Acta Chimica Sinica ›› 2013, Vol. 71 ›› Issue (12): 1625-1632.DOI: 10.6023/A13070738 Previous Articles     Next Articles



欧阳永中a, 李操a, 周亚飞a, 周振b   

  1. a 东华理工大学江西省质谱科学与仪器重点实验室 南昌 330013;
    b 上海大学环境污染与健康研究所 上海 200444
  • 投稿日期:2013-07-14 发布日期:2013-10-02
  • 通讯作者: 李操
  • 基金资助:

    项目受国家杰出青年科学基金(No. 21225522)、国家自然科学基金(No. 21265001)、江西省科技支撑计划(No. 2010BNB00900,20113BCB24024)和南昌市2012年科技计划项目(No. 2012-sys-003)资助.

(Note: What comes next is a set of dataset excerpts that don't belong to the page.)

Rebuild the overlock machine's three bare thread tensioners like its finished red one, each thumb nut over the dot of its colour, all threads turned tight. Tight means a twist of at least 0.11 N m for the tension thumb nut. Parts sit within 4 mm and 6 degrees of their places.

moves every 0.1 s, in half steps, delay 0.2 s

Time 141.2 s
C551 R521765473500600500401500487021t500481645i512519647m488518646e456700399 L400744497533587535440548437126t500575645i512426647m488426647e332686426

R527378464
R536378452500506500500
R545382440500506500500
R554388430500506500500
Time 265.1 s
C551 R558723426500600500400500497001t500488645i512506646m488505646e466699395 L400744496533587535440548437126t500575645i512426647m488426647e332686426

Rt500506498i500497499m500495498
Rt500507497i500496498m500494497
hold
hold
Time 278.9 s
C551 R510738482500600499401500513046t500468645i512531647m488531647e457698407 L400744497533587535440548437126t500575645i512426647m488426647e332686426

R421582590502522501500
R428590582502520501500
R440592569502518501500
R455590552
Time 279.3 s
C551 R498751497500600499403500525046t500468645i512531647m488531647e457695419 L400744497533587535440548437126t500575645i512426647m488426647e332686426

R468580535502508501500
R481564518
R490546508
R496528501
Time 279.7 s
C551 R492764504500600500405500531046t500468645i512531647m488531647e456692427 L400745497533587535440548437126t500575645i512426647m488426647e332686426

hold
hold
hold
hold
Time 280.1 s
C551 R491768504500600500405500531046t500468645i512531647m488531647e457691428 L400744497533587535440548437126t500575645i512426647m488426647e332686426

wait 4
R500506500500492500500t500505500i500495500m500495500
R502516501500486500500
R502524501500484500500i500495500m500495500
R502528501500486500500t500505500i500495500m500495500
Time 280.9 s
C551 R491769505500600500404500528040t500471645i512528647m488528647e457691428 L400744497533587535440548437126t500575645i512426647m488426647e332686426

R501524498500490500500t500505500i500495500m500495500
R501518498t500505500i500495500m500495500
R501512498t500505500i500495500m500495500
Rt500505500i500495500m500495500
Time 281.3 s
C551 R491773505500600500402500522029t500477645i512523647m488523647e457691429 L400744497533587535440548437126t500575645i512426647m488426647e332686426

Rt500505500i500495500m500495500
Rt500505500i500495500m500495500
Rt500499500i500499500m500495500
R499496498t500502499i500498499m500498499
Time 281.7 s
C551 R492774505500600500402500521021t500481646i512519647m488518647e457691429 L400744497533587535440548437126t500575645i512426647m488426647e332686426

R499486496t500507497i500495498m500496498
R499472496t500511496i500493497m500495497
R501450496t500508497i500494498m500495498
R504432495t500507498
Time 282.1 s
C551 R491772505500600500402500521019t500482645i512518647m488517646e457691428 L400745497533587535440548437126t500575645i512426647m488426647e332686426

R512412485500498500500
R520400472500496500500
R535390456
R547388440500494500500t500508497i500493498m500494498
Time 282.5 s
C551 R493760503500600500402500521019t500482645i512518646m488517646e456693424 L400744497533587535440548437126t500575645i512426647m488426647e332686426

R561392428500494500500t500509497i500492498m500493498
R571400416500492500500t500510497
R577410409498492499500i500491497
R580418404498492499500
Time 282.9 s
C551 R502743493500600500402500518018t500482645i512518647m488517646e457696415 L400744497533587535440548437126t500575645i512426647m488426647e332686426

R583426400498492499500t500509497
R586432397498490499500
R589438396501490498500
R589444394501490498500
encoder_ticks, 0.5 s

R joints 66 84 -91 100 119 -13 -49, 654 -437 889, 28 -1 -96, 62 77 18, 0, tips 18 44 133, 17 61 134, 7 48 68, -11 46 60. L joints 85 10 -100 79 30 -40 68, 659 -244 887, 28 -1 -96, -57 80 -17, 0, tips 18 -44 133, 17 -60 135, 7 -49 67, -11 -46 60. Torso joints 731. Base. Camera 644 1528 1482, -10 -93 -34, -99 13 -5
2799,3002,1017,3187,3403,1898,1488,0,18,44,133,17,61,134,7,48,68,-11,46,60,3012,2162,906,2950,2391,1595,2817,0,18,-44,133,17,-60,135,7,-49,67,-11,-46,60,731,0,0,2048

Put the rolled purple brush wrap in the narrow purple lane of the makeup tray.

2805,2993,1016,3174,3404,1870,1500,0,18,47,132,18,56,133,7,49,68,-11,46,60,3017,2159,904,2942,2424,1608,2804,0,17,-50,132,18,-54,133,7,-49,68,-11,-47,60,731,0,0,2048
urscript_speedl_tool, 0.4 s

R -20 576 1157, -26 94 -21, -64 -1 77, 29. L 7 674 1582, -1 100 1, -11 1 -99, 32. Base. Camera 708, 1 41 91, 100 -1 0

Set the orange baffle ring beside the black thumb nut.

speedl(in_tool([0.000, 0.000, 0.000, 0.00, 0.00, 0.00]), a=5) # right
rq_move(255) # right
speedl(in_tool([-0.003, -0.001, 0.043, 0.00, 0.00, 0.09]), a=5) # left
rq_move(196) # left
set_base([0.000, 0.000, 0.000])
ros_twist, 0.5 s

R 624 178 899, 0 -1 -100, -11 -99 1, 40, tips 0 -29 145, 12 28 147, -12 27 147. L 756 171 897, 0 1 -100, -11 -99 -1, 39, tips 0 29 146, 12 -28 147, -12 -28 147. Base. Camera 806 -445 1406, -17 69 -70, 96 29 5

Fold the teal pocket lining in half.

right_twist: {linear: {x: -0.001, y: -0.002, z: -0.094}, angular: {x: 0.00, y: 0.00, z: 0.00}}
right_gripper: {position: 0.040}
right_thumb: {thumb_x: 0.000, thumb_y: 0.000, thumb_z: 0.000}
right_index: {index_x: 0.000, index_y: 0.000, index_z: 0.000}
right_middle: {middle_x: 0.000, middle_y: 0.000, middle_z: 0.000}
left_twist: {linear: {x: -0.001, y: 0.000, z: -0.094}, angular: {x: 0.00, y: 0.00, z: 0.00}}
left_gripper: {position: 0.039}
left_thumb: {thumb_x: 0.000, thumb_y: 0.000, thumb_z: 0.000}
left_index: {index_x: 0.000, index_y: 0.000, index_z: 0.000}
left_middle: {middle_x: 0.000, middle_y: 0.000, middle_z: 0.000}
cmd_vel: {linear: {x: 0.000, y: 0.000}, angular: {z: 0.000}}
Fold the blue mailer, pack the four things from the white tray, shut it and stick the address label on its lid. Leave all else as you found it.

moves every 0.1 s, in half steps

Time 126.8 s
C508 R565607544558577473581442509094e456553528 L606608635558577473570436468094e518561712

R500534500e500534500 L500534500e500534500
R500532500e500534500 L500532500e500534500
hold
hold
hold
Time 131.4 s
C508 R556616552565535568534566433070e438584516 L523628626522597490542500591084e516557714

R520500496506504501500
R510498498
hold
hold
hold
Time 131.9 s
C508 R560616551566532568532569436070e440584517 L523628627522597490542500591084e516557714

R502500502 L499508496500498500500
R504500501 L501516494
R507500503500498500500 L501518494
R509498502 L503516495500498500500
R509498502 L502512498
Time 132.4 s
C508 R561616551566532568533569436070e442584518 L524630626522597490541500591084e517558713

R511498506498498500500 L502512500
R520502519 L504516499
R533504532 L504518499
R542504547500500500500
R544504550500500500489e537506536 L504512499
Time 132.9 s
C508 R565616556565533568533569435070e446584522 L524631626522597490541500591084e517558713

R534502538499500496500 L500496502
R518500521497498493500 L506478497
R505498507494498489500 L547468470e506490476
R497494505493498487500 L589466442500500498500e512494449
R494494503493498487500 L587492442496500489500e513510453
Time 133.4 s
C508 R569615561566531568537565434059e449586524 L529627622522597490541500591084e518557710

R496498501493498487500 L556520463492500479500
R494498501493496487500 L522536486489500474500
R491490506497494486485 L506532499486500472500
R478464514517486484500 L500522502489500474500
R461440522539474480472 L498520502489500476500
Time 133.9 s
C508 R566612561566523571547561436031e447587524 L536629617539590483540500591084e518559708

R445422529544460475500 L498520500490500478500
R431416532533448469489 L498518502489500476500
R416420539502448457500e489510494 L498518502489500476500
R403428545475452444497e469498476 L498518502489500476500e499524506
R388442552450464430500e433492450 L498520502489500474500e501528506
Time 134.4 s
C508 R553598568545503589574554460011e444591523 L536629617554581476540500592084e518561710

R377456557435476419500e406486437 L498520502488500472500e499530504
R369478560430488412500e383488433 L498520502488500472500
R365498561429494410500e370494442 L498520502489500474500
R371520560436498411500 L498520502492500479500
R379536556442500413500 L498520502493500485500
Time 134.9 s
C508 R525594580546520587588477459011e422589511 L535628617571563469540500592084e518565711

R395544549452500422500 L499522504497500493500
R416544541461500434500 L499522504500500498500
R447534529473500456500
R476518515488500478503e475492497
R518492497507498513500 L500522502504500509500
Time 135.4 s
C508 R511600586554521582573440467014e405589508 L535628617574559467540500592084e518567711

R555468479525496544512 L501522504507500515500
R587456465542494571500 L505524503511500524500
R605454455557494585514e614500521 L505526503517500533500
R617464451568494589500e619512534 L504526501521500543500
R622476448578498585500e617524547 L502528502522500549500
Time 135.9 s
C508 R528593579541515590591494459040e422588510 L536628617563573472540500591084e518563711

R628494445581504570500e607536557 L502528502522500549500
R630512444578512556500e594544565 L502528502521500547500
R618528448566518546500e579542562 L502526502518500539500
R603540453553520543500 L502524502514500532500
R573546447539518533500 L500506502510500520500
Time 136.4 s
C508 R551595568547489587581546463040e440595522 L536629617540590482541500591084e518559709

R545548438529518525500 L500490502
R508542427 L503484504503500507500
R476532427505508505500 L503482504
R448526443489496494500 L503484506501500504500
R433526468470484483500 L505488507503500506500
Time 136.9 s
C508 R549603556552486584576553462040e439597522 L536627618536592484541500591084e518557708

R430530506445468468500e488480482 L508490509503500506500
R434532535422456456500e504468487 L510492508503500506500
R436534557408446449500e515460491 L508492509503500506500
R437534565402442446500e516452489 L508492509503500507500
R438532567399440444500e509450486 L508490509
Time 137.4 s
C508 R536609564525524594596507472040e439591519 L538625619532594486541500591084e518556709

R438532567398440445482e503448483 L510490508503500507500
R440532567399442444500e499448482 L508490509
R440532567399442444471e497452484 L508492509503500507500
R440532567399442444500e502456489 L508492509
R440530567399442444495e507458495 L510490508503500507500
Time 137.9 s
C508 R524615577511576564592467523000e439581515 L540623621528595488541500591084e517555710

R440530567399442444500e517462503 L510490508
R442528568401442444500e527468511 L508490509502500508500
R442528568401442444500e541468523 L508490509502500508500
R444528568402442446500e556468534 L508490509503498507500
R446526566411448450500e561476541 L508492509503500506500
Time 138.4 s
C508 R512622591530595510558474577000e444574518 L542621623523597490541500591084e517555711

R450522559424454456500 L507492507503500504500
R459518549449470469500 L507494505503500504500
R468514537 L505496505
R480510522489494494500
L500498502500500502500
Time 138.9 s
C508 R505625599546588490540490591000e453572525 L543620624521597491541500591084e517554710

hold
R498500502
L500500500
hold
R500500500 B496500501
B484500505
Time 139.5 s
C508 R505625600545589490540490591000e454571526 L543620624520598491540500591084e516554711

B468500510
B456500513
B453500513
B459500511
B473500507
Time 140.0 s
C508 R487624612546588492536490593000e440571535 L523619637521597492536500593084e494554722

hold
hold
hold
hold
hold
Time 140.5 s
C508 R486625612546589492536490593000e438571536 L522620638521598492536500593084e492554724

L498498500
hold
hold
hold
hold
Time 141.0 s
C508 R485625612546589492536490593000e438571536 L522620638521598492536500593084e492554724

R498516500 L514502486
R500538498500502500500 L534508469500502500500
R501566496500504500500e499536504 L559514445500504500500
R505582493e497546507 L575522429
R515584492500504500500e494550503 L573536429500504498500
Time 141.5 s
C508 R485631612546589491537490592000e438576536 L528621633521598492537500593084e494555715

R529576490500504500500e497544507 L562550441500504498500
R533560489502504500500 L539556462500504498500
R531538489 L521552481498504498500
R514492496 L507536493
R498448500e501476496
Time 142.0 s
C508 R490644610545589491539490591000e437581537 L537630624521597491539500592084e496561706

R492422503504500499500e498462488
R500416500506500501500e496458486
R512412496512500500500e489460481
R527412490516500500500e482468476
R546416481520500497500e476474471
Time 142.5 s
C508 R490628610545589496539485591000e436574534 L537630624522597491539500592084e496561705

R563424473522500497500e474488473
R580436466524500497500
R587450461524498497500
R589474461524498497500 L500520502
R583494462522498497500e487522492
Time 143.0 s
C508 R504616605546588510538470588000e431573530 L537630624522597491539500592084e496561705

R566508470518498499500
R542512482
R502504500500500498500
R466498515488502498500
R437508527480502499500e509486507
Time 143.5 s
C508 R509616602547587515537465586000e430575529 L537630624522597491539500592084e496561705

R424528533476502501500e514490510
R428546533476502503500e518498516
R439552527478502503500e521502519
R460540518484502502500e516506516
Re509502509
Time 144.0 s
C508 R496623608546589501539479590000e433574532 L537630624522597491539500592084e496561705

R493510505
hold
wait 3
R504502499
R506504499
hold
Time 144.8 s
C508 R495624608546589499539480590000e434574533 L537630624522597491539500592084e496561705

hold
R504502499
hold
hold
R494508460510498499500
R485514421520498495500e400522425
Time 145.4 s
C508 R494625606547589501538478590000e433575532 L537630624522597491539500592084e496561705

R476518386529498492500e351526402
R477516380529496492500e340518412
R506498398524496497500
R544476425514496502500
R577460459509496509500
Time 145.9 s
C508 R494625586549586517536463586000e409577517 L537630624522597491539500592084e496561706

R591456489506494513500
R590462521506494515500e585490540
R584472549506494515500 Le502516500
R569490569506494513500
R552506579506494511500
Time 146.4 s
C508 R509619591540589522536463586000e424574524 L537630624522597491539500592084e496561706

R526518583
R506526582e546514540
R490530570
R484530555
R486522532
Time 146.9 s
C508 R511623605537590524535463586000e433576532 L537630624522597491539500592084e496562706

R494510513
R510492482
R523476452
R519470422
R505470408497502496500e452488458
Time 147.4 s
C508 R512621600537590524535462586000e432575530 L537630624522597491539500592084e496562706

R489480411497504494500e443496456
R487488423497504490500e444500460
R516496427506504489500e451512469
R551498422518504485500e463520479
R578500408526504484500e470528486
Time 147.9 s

Rapid Analysis of Adulterated Chinese Liquor by Extractive Electrospray Ionization Mass Spectrometry

Ouyang Yongzhonga, Li Caoa, Zhou Yafeia, Zhou Zhenb   

  1. a Jiangxi Key Laboratory for Mass Spectrometry and Instrumentation, East China Institute of Technology, Nanchang 330013;
    b Institute of Environmental Pollution and Health, Shanghai University, Shanghai 200444
  • Received:2013-07-14 Published:2013-10-02
  • Supported by:

    Project supported by the National Science Fund for Distinguished Young Scholars (No. 21225522), Natural Science Foundation of China (No. 21265001), Jiangxi Science & Technology Pillar Program (No. 2010BNB00900, 20113BCB24024) and Nanchang Science & Technology Program of Jiangxi Province in 2012 (No. 2012-sys-003).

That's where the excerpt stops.